Child sexual development (How kids develop sexually)
Sexuality begins at birth.
Just as your child develops physically, emotionally and socially (like learning how to walk and talk and to share), they will also develop sexually (like learning the differences between male and female bodies, being curious about where babies come from and touching their genitals).
This means that sometimes you might see your child doing something that looks sexual to you.
The challenge for parents is knowing what is healthy (or unhealthy) behaviour and how to guide their child’s development so that they stay safe.
This blog post looks at the different stages of child sexual development and will help you to work out when to worry (or not).
You’ll find more information about sex education in my Sex Education 101 page.
Let’s get started!
We’re going to start by looking at the different stages of child sexual development.

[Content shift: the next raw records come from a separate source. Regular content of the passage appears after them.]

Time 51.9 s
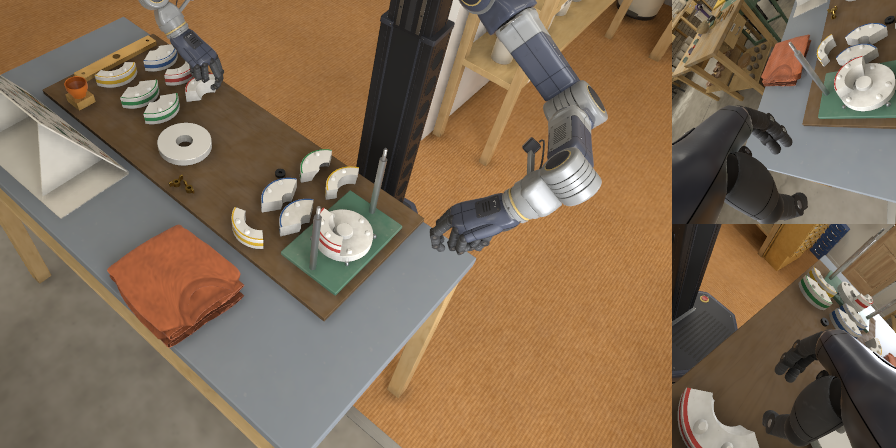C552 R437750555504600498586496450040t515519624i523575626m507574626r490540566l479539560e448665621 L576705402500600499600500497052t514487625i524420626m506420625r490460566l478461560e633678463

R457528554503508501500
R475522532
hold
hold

As parents, you must understand the stages of sexual development your child will go through and at what age. This way, you will then know what to expect, plus you’ll also be able to support your child as they adjust to the changes that growing up can bring.
Birth to 3 year olds
Most children of this age will:
- Be curious and explore their own body and other people’s bodies, including showing curiosity about others’ private parts.
- Experience an erection (which can occur from birth) or vaginal lubrication.
- Rub their genitals or touch their genitals because it may feel nice or it provides them with security, comfort, or a way to soothe themselves.
- Talk openly about their bodies and bodily functions, sometimes using words like ‘poo’ and ‘wee’ to test reactions.
- Learn the appropriate names for body parts, eg head, nose, penis, vulva, etc.
- Start to differentiate between male and female and explore gender identity.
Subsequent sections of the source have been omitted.